When appending a state, an item of length greater than 1 can be passed for any extra items. This raises a DeprecationWarning from NumPy, and gives a... less than useful result:

In [8]: states = ct.SolutionArray(gas, 3, extra=("prop"))
In [9]: states.append(TPX=(1100, 3e5, "AR:1.0"), prop=[1, 2, 3])
/Users/bryan/GitHub/cantera/build/python/cantera/composite.py:671: VisibleDeprecationWarning: Creating an ndarray from ragged nested sequences (which is a list-or-tuple of lists-or-tuples-or ndarrays with different lengths or shapes) is deprecated. If you meant to do this, you must specify 'dtype=object' when creating the ndarray
 self._extra[name] = np.array(v)
In [10]: states.prop
Out[10]:
array([101325.00000000003, 101325.00000000003, 101325.00000000003,
      list([1, 2, 3])], dtype=object)

Yes, that's a list as an item in a NumPy array. Note the first three elements (101325.000...) are garbage data that was available at the memory address that np.empty() used to create the array for prop. Moved to Cantera/cantera#895.

It would useful to be able to append more than one state at a time, but this isn't possible:

In [11]: states = ct.SolutionArray(gas, 3)
In [12]: import numpy as np
In [13]: states.append(TPX=(np.linspace(100, 150, 3), 3e5, "AR:1.0"))
---------------------------------------------------------------------------
TypeError                                 Traceback (most recent call last)
<ipython-input-13-7d5241c26bfa> in <module>
----> 1 states.append(TPX=(np.linspace(100, 150, 3), 3e5, "AR:1.0"))

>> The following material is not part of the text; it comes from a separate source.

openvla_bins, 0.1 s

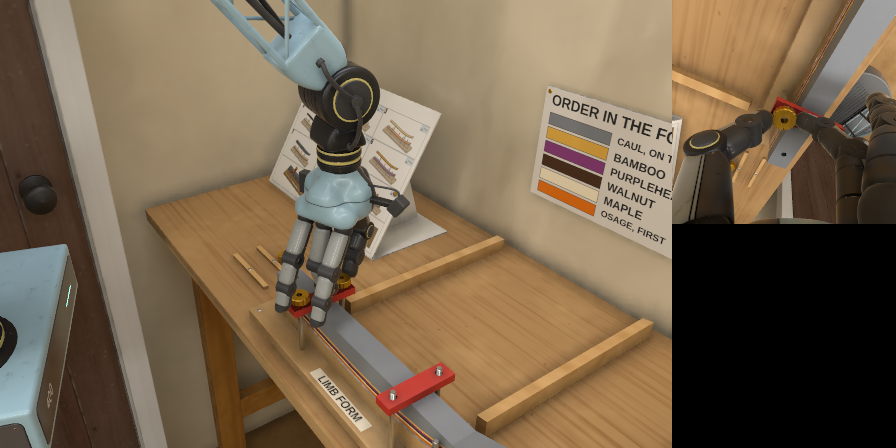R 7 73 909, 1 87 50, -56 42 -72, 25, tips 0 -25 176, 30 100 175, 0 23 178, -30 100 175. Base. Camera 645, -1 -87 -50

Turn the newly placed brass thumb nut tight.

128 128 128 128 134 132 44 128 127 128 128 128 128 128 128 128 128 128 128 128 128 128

~/GitHub/cantera/build/python/cantera/composite.py in append(self, state, **kwargs)
   650                     "'{}' does not specify a full thermodynamic state".format(attr)
   651                 )
--> 652             setattr(self._phase, attr, value)
   653
   654         else:

~/GitHub/cantera/interfaces/cython/cantera/thermo.pyx in cantera._cantera.ThermoPhase.TPX.__set__()
  1180             P = values[1] if values[1] is not None else self.P
  1181             self.X = values[2]
-> 1182             self.thermo.setState_TP(T, P)
  1183
  1184     property TPY:

TypeError: only size-1 arrays can be converted to Python scalars

References

Cantera/cantera#838

speth commented 4 years ago

it is not possible to assign to slices of properties of the underlying Solution. This is inconsistent, and should either be possible or raise a useful error message. Right now, it just fails silently:

I was going to write that there was no way to make the return value immutable, but it turns out that you actually can (more or less) - https://stackoverflow.com/questions/5541324/immutable-numpy-array. It would probably make sense to set this flag on arrays returned by Solution as well as SolutionArray, e.g. gas.molecular_weights and gas.net_production_rates.

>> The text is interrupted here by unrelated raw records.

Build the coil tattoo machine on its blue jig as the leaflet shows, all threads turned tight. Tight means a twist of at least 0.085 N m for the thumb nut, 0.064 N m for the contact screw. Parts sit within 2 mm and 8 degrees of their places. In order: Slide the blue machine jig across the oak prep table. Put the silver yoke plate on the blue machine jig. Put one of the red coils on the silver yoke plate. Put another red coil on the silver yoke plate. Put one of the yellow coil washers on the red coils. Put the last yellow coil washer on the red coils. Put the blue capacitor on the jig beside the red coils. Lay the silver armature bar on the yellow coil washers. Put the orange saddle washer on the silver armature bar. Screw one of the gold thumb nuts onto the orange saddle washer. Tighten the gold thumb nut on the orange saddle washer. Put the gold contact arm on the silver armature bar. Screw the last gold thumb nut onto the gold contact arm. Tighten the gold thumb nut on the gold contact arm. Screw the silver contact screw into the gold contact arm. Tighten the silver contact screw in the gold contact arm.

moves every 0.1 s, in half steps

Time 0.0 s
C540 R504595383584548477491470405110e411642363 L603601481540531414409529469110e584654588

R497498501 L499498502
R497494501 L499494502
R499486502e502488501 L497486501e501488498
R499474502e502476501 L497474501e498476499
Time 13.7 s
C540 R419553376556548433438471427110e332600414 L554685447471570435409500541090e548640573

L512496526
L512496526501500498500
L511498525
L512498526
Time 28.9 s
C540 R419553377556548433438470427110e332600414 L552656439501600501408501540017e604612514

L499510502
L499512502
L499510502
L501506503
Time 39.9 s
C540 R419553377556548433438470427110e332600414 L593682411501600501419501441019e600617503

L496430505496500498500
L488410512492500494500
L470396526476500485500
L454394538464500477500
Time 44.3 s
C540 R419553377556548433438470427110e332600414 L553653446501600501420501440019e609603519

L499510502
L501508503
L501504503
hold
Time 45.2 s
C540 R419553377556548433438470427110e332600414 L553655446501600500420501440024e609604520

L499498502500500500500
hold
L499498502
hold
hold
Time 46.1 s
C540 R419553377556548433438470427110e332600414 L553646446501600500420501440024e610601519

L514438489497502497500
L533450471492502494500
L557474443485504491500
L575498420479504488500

I don't think there are any cases where making properties mutable in this direction makes sense -- we don't normally allow single properties like T to be set, and the property pairs return tuples which can't be set this way, but can be set using states[i].TP = ....

When appending a state, an item of length greater than 1 can be passed for any extra items.

This seems like an ordinary bug, so maybe it would be better to track that as an Issue on the main repository.

It would useful to be able to append more than one state at a time, but this isn't possible:

By analogy with the methods on the list type, I would suggest that the append method is used for adding one element, and extend is used for adding multiple elements.

bryanwweber commented 4 years ago

it turns out that you actually can (more or less)... I don't think there are any cases where making properties mutable in this direction makes sense

I agree. I'll make a new enhancements issue for this since it is broader than just SolutionArrays, see #58.

This seems like an ordinary bug, so maybe it would be better to track that as an Issue on the main repository.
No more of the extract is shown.